October 07, 2022
Large retail pharmacies face legal battles over placing homeopathic remedies in the medicine aisle with the rest of the pills.
Lawsuits originally filed in 2018 and 2019 against CVS and Walgreens, respectively, by the nonprofit Center for Inquiry (CFI) alleged that the labeling of homeopathic products as medicine was misleading and in violation of the law. on the District of Columbia Consumer Protection Procedures (CPPA), according to Ars-Technica. Lower courts dismissed the lawsuits, but the highest district court has now decided unanimously to allow the lawsuits to continue.
While some customers may read “homeopathy” as a synonym for “natural”, homeopathy has a specific technical meaning. Homeopathy is based on an alternative interpretation of chemistry considered incompatible with contemporary science. Homeopaths believe that certain ingredients that would cause disease in healthy people, when diluted in water, give the water the ability to fight that disease. The current scientific consensus is that pills containing substances diluted in this way have no active ingredient and therefore no mechanism of action.

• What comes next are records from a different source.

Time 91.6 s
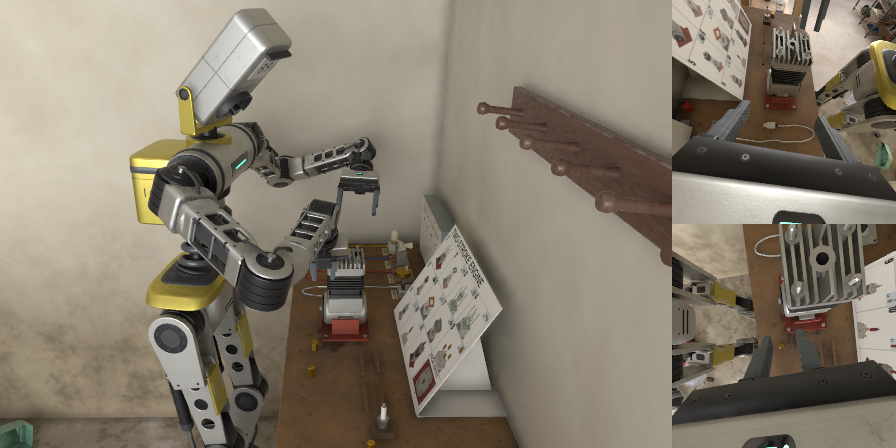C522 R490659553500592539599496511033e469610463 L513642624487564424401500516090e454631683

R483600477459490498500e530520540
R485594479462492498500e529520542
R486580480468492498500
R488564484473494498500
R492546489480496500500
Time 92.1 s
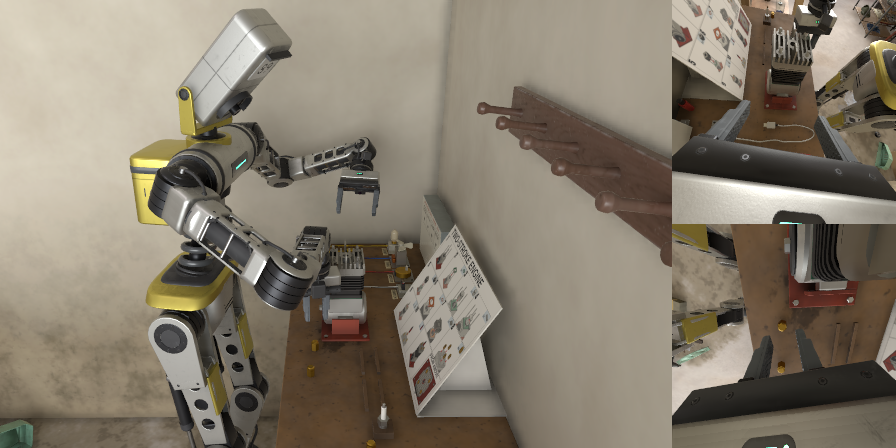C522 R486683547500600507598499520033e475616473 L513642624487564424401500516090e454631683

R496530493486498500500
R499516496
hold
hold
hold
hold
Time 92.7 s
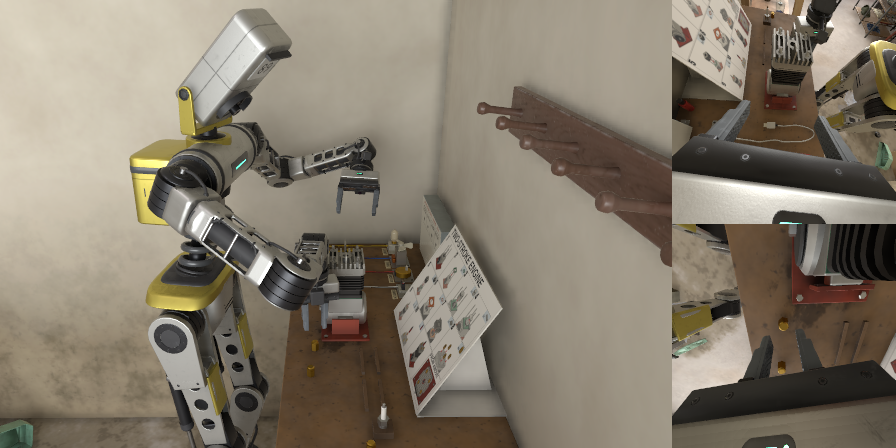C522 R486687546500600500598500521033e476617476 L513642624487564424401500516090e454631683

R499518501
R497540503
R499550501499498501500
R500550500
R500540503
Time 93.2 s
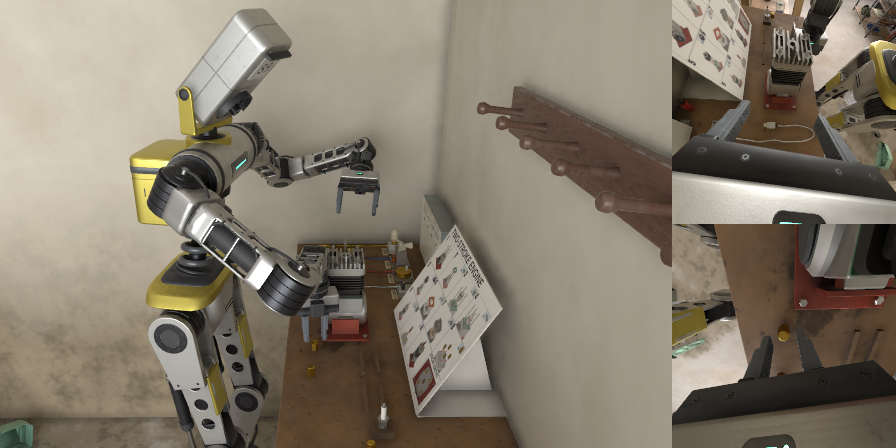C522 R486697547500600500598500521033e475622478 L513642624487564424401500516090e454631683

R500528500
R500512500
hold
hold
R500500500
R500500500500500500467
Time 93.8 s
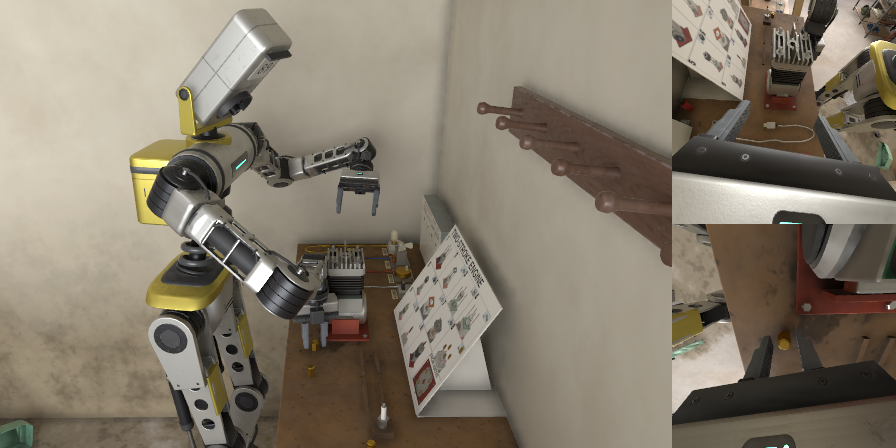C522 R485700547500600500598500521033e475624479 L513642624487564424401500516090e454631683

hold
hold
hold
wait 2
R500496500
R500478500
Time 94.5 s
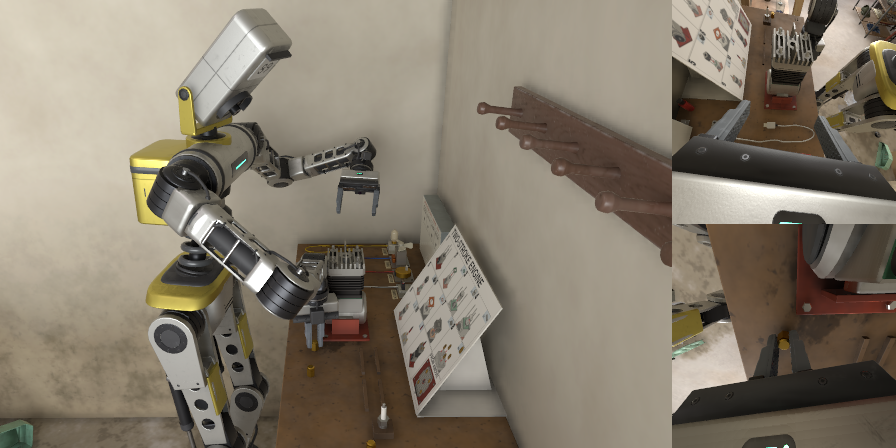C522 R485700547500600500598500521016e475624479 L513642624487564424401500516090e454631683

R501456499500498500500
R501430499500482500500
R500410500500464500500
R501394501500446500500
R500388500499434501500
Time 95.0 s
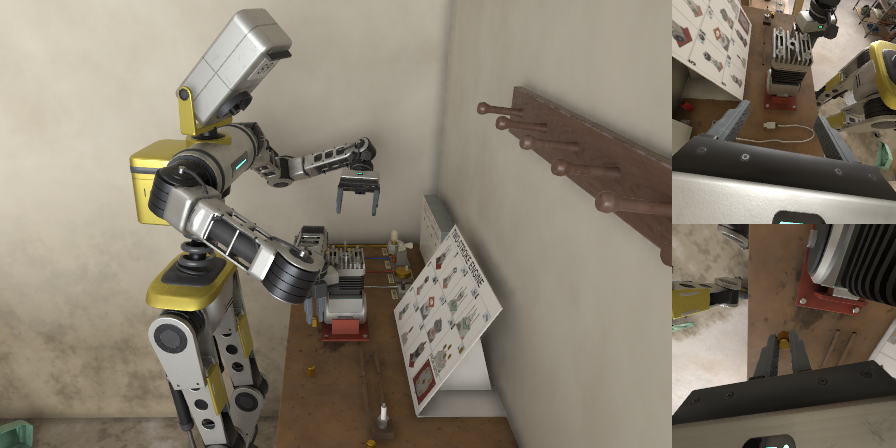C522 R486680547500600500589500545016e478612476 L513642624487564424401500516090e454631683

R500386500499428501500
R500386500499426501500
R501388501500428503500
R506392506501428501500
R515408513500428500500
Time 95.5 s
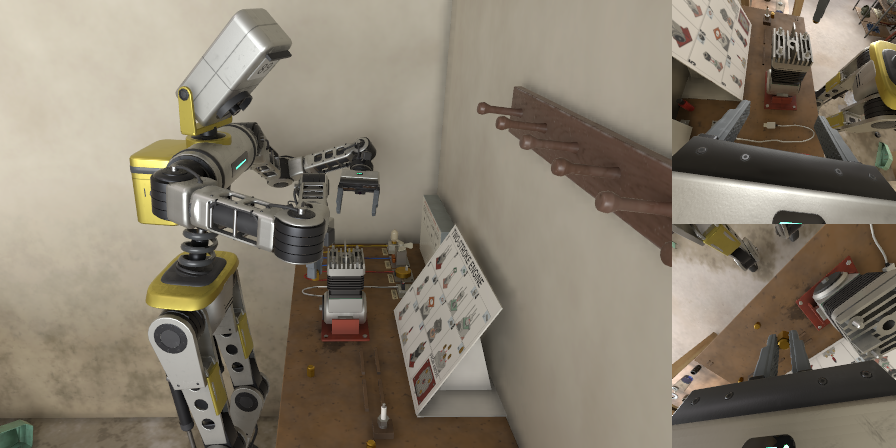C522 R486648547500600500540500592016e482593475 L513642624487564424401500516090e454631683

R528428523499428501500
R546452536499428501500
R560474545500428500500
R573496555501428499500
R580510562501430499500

Skeptic and debunker James Randi frequently demonstrated the ineffectiveness of homeopathic remedies by swallowing an entire bottle of homeopathic sleep aids on stage during speeches, as he explained in a YouTube video embedded in a 2011 NPR article. The stunt inspired an annual event organized by the British skeptic group 10:23 Campaign where members overdosed homeopathic sleeping pills – sometimes at a million times the recommended dose – to demonstrate that they had no effect.
The regulatory gray era governing homeopathic remedies in the United States has sometimes had serious consequences for customer safety.
For example, in 2009 the cold remedy Zicam was marketed as homeopathic despite its high zinc content, according to a Quad City Herald article on the debacle. While in a true homeopathic remedy the zinc would have been diluted to near or beyond the point of non-existence, the amount of zinc in Zicam was concentrated enough to cause permanent anosmia (loss of smell) in some customers, leading to a US Food & Drug Administration (FDA) Response.
In 2019, the FDA published a draft tips for a coercive approach to homeopathic products. No homeopathic product has been approved by the FDA.
DISCUSSION QUESTIONS: What should be a retailer’s responsibility when it comes to informing customers about the efficacy or lack of efficacy of the products they sell? How should retail stores position homeopathic remedies and other types of remedies that may not have scientifically proven value?
“What should be the responsibility of a merchant when it comes to informing customers of the effectiveness or lack of effectiveness of the products he sells?”